The newly designed premium economy and economy cabins will be among the best in the sky. The seats will have generous leg, bottom, and arm room and you won’t have to fight your neighbour for storage space.
Qantas is also considering using seats designed to extend forward and down for sleeping, rather springing back into the face of the passenger behind.
There will also be a special area for passengers to chat, eat, drink and – most important – stretch. Grab handles on the wall will enable them to do a standing workout and ward off DVT. The space could also be used as a children’s play area. To avoid passengers waking up their neighbours when they’re peckish, they’ll be able to order snacks and drinks via their TV screen.

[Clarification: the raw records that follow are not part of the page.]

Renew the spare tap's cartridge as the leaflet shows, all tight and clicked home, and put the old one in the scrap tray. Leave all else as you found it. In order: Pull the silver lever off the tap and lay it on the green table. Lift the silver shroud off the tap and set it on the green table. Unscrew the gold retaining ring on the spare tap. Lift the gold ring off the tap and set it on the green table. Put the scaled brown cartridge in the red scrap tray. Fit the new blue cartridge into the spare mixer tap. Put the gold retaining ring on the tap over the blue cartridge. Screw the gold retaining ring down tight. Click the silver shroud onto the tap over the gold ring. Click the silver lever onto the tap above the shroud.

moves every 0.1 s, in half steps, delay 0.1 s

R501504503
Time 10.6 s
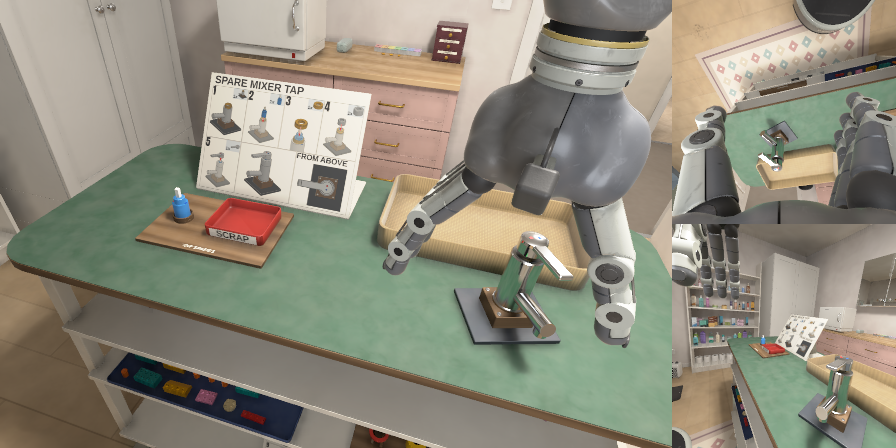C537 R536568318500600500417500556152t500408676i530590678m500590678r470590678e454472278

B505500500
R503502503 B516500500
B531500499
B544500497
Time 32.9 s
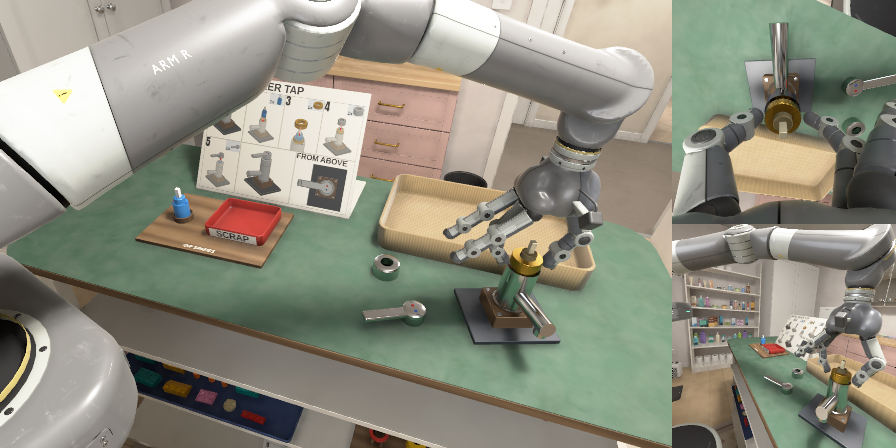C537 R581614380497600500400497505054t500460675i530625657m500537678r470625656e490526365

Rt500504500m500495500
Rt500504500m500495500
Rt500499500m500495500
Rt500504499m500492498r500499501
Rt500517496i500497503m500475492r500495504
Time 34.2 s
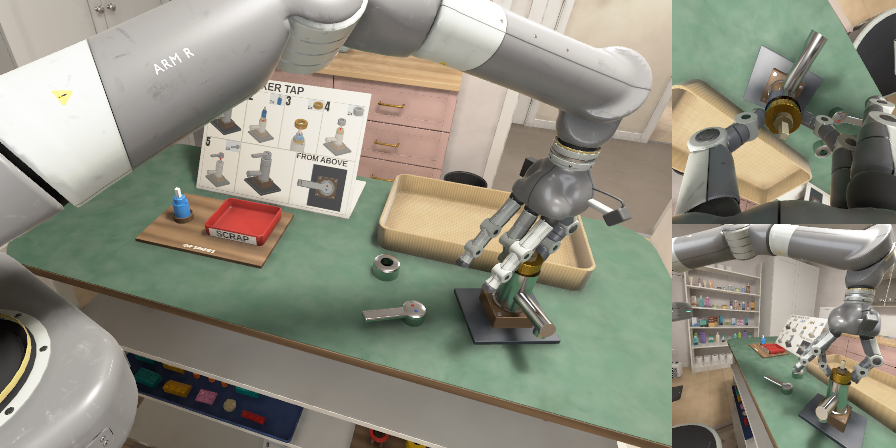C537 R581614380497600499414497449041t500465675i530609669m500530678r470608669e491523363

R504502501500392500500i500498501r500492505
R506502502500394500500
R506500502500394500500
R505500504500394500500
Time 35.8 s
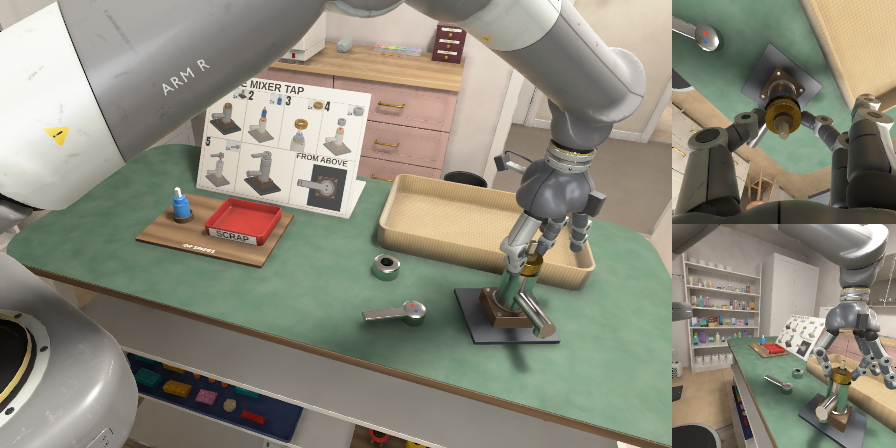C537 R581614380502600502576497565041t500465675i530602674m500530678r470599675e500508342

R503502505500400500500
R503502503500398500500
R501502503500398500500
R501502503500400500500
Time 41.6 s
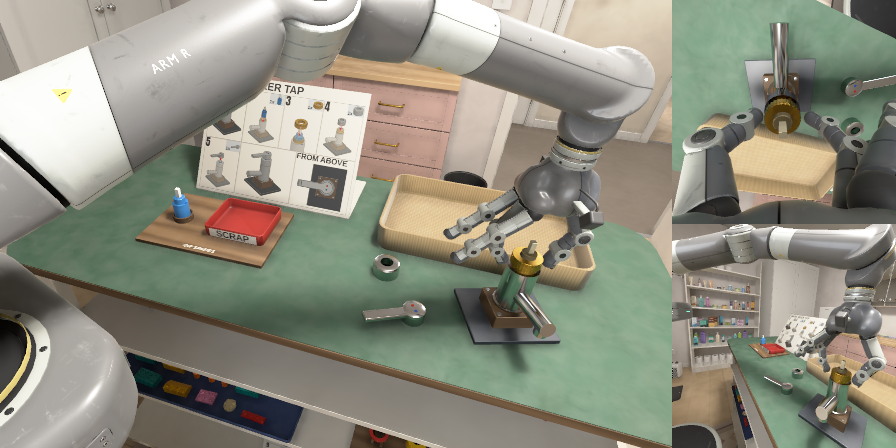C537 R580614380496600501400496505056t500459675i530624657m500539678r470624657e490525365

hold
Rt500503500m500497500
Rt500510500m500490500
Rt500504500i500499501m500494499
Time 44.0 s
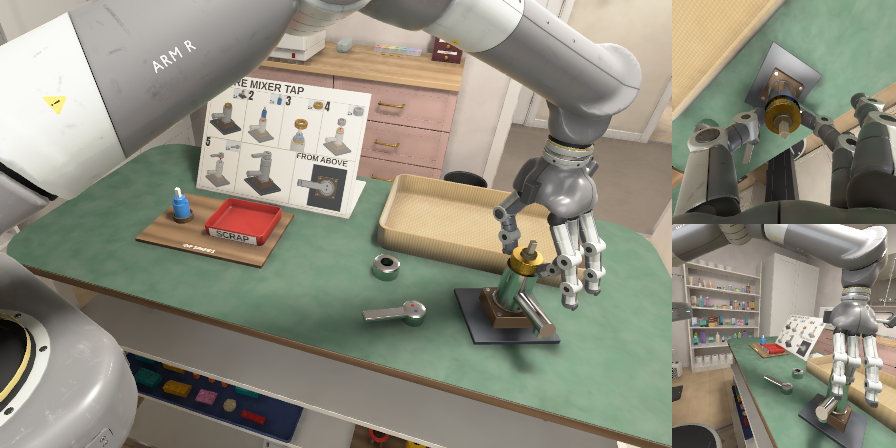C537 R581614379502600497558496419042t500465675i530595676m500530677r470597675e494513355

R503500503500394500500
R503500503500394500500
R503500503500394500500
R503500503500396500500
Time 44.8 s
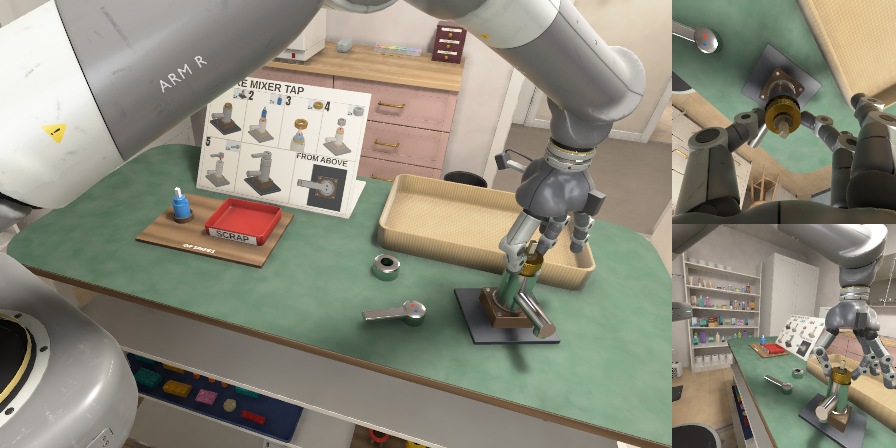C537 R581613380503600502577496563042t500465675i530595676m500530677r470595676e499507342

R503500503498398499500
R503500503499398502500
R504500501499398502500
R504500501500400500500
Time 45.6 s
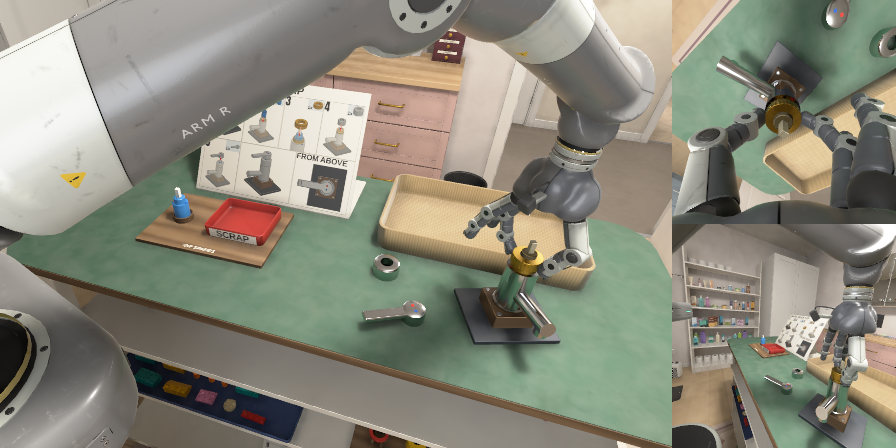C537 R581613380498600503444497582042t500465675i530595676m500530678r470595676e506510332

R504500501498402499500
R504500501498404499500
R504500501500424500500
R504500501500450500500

‘Getting the economy cabin right is the most important challenge,’ Caon says. Food and wine in economy will be simpler than the barramundi with crisp semillon and Aussie steaks with chewy Penfolds at the pointy end, but Qantas’s chef, Neil Perry, the man behind Rockpool restaurant, insists: ‘We will make sure it works in all classes. We’ll follow the same pattern. We can easily do simple carbohydrate-heavy foods to help people sleep – a Croque monsieur, for instance. Then spicy dishes to help them to wake up. We can add chilli to breakfast eggs.’
Best of all, at £1,000 for a return ticket, the cheap seats will be the best value of any air journey ever – less than 5p per mile.